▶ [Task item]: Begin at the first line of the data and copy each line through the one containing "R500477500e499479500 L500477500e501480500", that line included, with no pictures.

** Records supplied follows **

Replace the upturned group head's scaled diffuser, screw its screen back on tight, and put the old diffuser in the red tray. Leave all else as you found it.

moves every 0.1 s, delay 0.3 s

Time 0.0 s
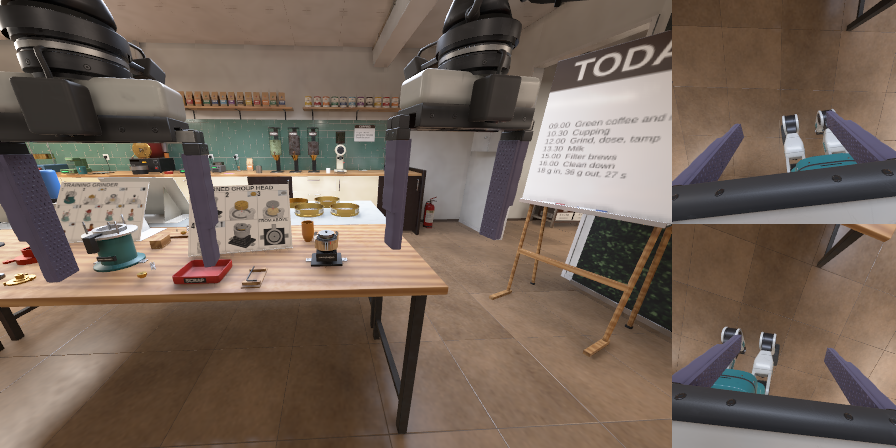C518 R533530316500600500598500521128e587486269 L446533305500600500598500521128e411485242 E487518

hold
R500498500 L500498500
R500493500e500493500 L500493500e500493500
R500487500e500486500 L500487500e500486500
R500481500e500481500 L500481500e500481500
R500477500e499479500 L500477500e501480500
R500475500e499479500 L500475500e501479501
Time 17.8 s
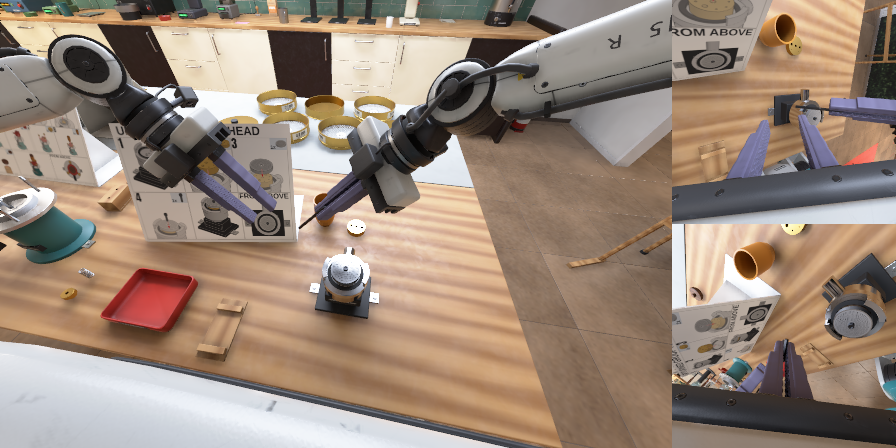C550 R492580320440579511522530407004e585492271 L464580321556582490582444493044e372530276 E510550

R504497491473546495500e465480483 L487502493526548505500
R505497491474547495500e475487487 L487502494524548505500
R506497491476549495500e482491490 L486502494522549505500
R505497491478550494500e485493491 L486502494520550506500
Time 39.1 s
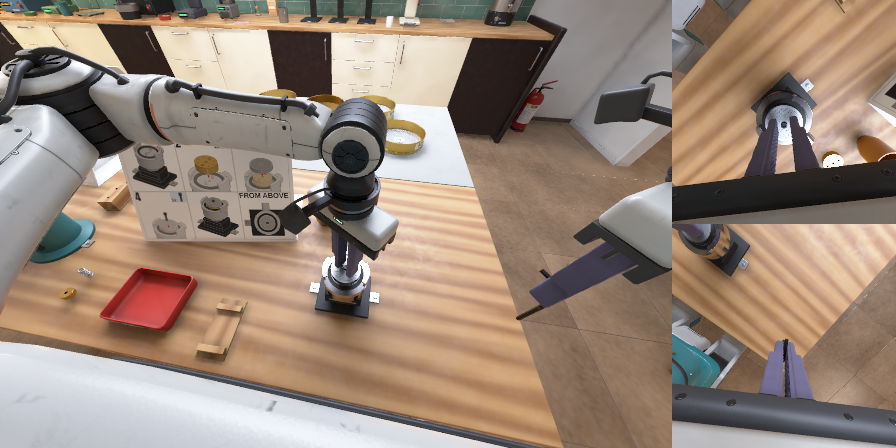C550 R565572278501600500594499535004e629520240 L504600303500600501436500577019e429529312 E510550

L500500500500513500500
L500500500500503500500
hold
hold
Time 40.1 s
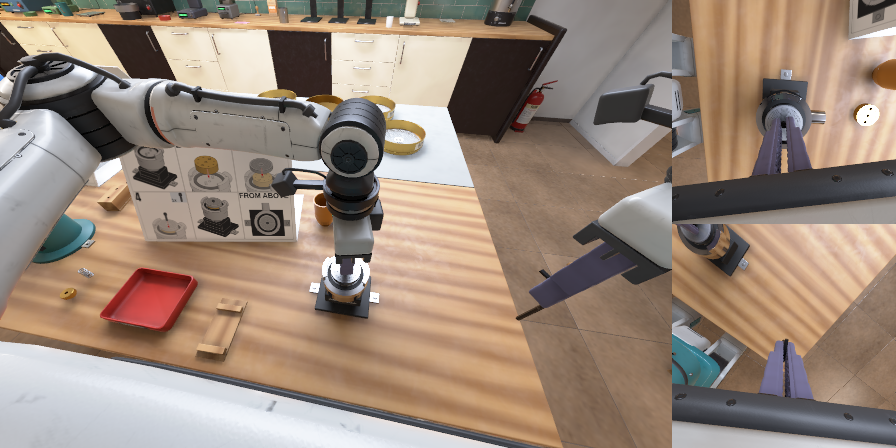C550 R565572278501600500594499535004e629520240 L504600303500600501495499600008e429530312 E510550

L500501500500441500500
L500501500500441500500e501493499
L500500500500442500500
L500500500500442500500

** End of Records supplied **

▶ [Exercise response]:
Replace the upturned group head's scaled diffuser, screw its screen back on tight, and put the old diffuser in the red tray. Leave all else as you found it.

moves every 0.1 s, delay 0.3 s

Time 0.0 s
C518 R533530316500600500598500521128e587486269 L446533305500600500598500521128e411485242 E487518

hold
R500498500 L500498500
R500493500e500493500 L500493500e500493500
R500487500e500486500 L500487500e500486500
R500481500e500481500 L500481500e500481500
R500477500e499479500 L500477500e501480500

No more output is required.